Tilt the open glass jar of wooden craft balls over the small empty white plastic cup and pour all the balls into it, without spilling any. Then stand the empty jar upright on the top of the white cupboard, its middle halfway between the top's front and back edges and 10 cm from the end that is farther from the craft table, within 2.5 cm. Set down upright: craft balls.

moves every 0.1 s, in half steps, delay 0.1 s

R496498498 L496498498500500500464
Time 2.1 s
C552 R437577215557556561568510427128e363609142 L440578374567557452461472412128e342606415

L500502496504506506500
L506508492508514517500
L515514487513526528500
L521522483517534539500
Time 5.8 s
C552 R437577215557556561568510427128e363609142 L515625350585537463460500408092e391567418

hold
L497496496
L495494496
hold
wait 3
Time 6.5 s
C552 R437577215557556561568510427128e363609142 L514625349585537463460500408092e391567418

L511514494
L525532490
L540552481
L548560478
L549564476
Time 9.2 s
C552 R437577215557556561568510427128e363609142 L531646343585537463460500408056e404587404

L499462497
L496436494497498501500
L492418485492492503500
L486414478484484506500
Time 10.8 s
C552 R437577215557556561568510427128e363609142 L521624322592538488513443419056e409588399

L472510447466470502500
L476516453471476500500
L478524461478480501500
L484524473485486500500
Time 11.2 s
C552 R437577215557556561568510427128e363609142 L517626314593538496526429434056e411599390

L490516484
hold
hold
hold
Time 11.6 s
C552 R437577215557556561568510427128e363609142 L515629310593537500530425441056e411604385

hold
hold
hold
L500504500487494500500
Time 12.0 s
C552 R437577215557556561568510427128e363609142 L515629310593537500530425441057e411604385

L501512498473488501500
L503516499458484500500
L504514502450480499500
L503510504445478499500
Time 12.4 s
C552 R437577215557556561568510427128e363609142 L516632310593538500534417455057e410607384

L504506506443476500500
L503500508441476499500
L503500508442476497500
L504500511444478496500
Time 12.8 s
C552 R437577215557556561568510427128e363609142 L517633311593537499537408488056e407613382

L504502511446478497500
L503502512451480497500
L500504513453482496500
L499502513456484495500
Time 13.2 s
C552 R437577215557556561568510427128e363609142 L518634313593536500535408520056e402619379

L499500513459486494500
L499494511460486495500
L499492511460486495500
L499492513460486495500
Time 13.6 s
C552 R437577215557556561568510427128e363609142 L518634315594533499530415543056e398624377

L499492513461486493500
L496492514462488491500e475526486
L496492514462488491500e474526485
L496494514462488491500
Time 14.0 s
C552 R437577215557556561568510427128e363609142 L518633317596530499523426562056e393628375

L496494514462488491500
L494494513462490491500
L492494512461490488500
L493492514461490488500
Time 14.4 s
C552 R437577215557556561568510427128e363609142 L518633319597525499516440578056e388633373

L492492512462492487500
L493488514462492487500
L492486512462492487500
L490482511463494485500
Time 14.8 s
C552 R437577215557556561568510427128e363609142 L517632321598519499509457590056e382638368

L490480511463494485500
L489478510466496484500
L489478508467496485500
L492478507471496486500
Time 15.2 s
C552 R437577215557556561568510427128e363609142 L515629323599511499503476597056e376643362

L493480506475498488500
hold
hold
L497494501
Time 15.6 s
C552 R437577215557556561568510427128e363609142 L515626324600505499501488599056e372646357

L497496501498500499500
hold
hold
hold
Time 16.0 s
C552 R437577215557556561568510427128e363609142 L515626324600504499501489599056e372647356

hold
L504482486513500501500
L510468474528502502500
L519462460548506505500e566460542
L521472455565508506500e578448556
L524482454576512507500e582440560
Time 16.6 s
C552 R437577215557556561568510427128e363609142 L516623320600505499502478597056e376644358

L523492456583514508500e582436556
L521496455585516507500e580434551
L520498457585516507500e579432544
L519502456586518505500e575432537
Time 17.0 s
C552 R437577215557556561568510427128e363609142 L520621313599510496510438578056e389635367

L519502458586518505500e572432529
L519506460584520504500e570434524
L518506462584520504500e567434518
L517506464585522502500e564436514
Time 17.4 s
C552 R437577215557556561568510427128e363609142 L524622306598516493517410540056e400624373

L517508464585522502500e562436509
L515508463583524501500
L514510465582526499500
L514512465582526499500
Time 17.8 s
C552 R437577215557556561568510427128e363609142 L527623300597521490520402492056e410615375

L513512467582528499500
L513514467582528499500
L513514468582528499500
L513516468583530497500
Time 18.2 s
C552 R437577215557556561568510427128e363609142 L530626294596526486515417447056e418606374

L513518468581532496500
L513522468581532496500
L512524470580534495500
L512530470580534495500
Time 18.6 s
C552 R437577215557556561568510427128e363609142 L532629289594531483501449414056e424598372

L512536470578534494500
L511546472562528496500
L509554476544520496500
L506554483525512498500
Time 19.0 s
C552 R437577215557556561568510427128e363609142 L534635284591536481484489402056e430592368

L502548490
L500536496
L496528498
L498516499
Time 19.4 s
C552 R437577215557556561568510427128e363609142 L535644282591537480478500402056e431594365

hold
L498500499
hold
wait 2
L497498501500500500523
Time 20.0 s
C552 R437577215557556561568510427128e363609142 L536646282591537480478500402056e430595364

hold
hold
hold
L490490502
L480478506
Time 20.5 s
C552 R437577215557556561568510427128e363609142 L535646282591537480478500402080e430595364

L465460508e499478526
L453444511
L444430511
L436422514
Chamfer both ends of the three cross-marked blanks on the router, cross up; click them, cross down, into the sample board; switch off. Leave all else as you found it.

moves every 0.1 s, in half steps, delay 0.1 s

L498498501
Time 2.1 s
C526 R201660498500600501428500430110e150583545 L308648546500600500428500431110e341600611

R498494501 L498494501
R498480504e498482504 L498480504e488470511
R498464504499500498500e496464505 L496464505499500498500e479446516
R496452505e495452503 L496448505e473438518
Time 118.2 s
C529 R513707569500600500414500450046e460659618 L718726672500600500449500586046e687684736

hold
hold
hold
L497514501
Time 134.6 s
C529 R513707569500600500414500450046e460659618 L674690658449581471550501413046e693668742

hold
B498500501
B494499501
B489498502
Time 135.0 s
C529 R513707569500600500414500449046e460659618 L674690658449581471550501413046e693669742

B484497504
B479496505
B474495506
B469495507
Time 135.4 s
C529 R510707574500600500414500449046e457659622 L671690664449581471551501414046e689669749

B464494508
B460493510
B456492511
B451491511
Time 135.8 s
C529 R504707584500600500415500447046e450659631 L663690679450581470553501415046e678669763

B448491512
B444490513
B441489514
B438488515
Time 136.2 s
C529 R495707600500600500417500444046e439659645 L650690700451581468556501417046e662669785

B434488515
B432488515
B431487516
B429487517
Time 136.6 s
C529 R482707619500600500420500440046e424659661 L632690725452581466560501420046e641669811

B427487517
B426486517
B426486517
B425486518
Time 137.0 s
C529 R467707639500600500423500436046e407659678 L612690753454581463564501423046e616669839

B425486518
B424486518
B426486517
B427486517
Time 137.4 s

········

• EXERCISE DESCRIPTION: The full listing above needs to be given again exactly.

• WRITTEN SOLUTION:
Tilt the open glass jar of wooden craft balls over the small empty white plastic cup and pour all the balls into it, without spilling any. Then stand the empty jar upright on the top of the white cupboard, its middle halfway between the top's front and back edges and 10 cm from the end that is farther from the craft table, within 2.5 cm. Set down upright: craft balls.

moves every 0.1 s, in half steps, delay 0.1 s

R496498498 L496498498500500500464
Time 2.1 s
C552 R437577215557556561568510427128e363609142 L440578374567557452461472412128e342606415

L500502496504506506500
L506508492508514517500
L515514487513526528500
L521522483517534539500
Time 5.8 s
C552 R437577215557556561568510427128e363609142 L515625350585537463460500408092e391567418

hold
L497496496
L495494496
hold
wait 3
Time 6.5 s
C552 R437577215557556561568510427128e363609142 L514625349585537463460500408092e391567418

L511514494
L525532490
L540552481
L548560478
L549564476
Time 9.2 s
C552 R437577215557556561568510427128e363609142 L531646343585537463460500408056e404587404

L499462497
L496436494497498501500
L492418485492492503500
L486414478484484506500
Time 10.8 s
C552 R437577215557556561568510427128e363609142 L521624322592538488513443419056e409588399

L472510447466470502500
L476516453471476500500
L478524461478480501500
L484524473485486500500
Time 11.2 s
C552 R437577215557556561568510427128e363609142 L517626314593538496526429434056e411599390

L490516484
hold
hold
hold
Time 11.6 s
C552 R437577215557556561568510427128e363609142 L515629310593537500530425441056e411604385

hold
hold
hold
L500504500487494500500
Time 12.0 s
C552 R437577215557556561568510427128e363609142 L515629310593537500530425441057e411604385

L501512498473488501500
L503516499458484500500
L504514502450480499500
L503510504445478499500
Time 12.4 s
C552 R437577215557556561568510427128e363609142 L516632310593538500534417455057e410607384

L504506506443476500500
L503500508441476499500
L503500508442476497500
L504500511444478496500
Time 12.8 s
C552 R437577215557556561568510427128e363609142 L517633311593537499537408488056e407613382

L504502511446478497500
L503502512451480497500
L500504513453482496500
L499502513456484495500
Time 13.2 s
C552 R437577215557556561568510427128e363609142 L518634313593536500535408520056e402619379

L499500513459486494500
L499494511460486495500
L499492511460486495500
L499492513460486495500
Time 13.6 s
C552 R437577215557556561568510427128e363609142 L518634315594533499530415543056e398624377

L499492513461486493500
L496492514462488491500e475526486
L496492514462488491500e474526485
L496494514462488491500
Time 14.0 s
C552 R437577215557556561568510427128e363609142 L518633317596530499523426562056e393628375

L496494514462488491500
L494494513462490491500
L492494512461490488500
L493492514461490488500
Time 14.4 s
C552 R437577215557556561568510427128e363609142 L518633319597525499516440578056e388633373

L492492512462492487500
L493488514462492487500
L492486512462492487500
L490482511463494485500
Time 14.8 s
C552 R437577215557556561568510427128e363609142 L517632321598519499509457590056e382638368

L490480511463494485500
L489478510466496484500
L489478508467496485500
L492478507471496486500
Time 15.2 s
C552 R437577215557556561568510427128e363609142 L515629323599511499503476597056e376643362

L493480506475498488500
hold
hold
L497494501
Time 15.6 s
C552 R437577215557556561568510427128e363609142 L515626324600505499501488599056e372646357

L497496501498500499500
hold
hold
hold
Time 16.0 s
C552 R437577215557556561568510427128e363609142 L515626324600504499501489599056e372647356

hold
L504482486513500501500
L510468474528502502500
L519462460548506505500e566460542
L521472455565508506500e578448556
L524482454576512507500e582440560
Time 16.6 s
C552 R437577215557556561568510427128e363609142 L516623320600505499502478597056e376644358

L523492456583514508500e582436556
L521496455585516507500e580434551
L520498457585516507500e579432544
L519502456586518505500e575432537
Time 17.0 s
C552 R437577215557556561568510427128e363609142 L520621313599510496510438578056e389635367

L519502458586518505500e572432529
L519506460584520504500e570434524
L518506462584520504500e567434518
L517506464585522502500e564436514
Time 17.4 s
C552 R437577215557556561568510427128e363609142 L524622306598516493517410540056e400624373

L517508464585522502500e562436509
L515508463583524501500
L514510465582526499500
L514512465582526499500
Time 17.8 s
C552 R437577215557556561568510427128e363609142 L527623300597521490520402492056e410615375

L513512467582528499500
L513514467582528499500
L513514468582528499500
L513516468583530497500
Time 18.2 s
C552 R437577215557556561568510427128e363609142 L530626294596526486515417447056e418606374

L513518468581532496500
L513522468581532496500
L512524470580534495500
L512530470580534495500
Time 18.6 s
C552 R437577215557556561568510427128e363609142 L532629289594531483501449414056e424598372

L512536470578534494500
L511546472562528496500
L509554476544520496500
L506554483525512498500
Time 19.0 s
C552 R437577215557556561568510427128e363609142 L534635284591536481484489402056e430592368

L502548490
L500536496
L496528498
L498516499
Time 19.4 s
C552 R437577215557556561568510427128e363609142 L535644282591537480478500402056e431594365

hold
L498500499
hold
wait 2
L497498501500500500523
Time 20.0 s
C552 R437577215557556561568510427128e363609142 L536646282591537480478500402056e430595364

hold
hold
hold
L490490502
L480478506
Time 20.5 s
C552 R437577215557556561568510427128e363609142 L535646282591537480478500402080e430595364

L465460508e499478526
L453444511
L444430511
L436422514
Chamfer both ends of the three cross-marked blanks on the router, cross up; click them, cross down, into the sample board; switch off. Leave all else as you found it.

moves every 0.1 s, in half steps, delay 0.1 s

L498498501
Time 2.1 s
C526 R201660498500600501428500430110e150583545 L308648546500600500428500431110e341600611

R498494501 L498494501
R498480504e498482504 L498480504e488470511
R498464504499500498500e496464505 L496464505499500498500e479446516
R496452505e495452503 L496448505e473438518
Time 118.2 s
C529 R513707569500600500414500450046e460659618 L718726672500600500449500586046e687684736

hold
hold
hold
L497514501
Time 134.6 s
C529 R513707569500600500414500450046e460659618 L674690658449581471550501413046e693668742

hold
B498500501
B494499501
B489498502
Time 135.0 s
C529 R513707569500600500414500449046e460659618 L674690658449581471550501413046e693669742

B484497504
B479496505
B474495506
B469495507
Time 135.4 s
C529 R510707574500600500414500449046e457659622 L671690664449581471551501414046e689669749

B464494508
B460493510
B456492511
B451491511
Time 135.8 s
C529 R504707584500600500415500447046e450659631 L663690679450581470553501415046e678669763

B448491512
B444490513
B441489514
B438488515
Time 136.2 s
C529 R495707600500600500417500444046e439659645 L650690700451581468556501417046e662669785

B434488515
B432488515
B431487516
B429487517
Time 136.6 s
C529 R482707619500600500420500440046e424659661 L632690725452581466560501420046e641669811

B427487517
B426486517
B426486517
B425486518
Time 137.0 s
C529 R467707639500600500423500436046e407659678 L612690753454581463564501423046e616669839

B425486518
B424486518
B426486517
B427486517
Time 137.4 s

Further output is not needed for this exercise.